『日経』は移民政策の推進に舵を取ったようだ。

坂中提案

全国紙、産業界、政界が移民立国に向かって動き出す
 3月28日の日経新聞の一面トップに「2020年全都道府県で人口減」の見出しの記事が掲載された。その結論部分は次のとおり。
「元気な高齢者や女性が社会保障の受け手から支え手に変わらなければ、経済の活力は維持できない。国内の働き手の急減を補う移民の検討も課題に浮上してくる」

 翌29日の日経新聞は、政府の産業競争力会議(議長・安倍晋三首相)の民間議員がまとめた「外資誘致に向けた民間議員の提言」について報道している。
『日経』によると、提言の中に「高い能力を持つ外国人の在留基準の緩和。特に東京で特区を設けて受け入れを促進」と「移民政策を本格的に検討」が入っているとのこと。

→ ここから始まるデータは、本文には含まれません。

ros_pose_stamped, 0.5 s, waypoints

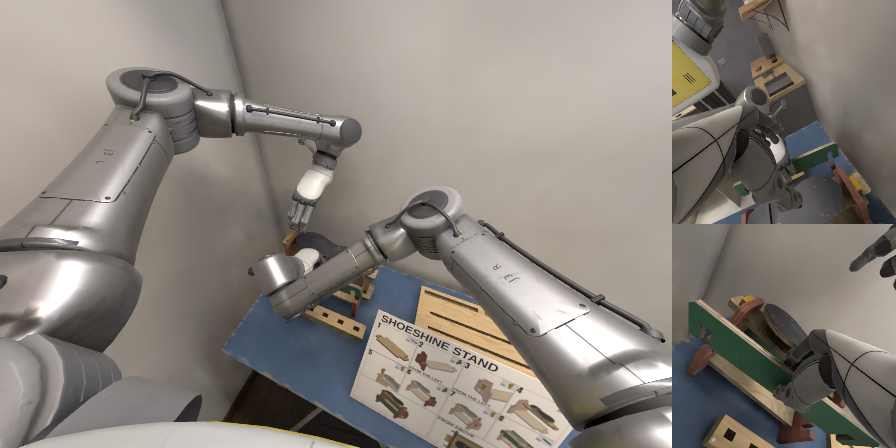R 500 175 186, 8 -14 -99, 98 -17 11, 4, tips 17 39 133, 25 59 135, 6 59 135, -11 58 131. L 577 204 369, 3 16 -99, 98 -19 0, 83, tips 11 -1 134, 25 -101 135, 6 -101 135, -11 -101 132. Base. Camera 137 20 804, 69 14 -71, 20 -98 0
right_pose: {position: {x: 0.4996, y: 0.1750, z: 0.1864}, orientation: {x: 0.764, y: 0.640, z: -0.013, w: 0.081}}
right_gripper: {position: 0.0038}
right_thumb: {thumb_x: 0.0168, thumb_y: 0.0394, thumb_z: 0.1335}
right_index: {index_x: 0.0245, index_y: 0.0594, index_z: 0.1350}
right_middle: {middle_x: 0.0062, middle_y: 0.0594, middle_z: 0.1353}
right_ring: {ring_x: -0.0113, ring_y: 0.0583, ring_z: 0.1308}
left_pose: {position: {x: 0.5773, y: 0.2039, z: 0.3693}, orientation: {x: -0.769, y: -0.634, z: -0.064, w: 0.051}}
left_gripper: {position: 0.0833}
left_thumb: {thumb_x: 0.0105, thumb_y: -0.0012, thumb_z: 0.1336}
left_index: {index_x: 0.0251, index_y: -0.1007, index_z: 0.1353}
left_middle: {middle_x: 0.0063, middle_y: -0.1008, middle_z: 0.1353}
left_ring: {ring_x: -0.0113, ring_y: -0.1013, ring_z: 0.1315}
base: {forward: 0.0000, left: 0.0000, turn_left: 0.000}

 安倍政権は最重要の課題の移民問題に本格的に取り組む構えではないか。

 3月30日の朝日新聞の社説は、「外国人看護師―結果が出る養成策を」の見出しで次のように主張した。
書き出しは「高齢化社会を迎え、看護現場に多くの手が必要だ。外国からの人材にも、大いに力になってもらいたい」である。
結びは「看護師不足が一層深刻化してから手を打っても遅すぎる。ケア人材についての移民政策を打ち立て、「人の開国」に弾みをつけるべき時だ」である。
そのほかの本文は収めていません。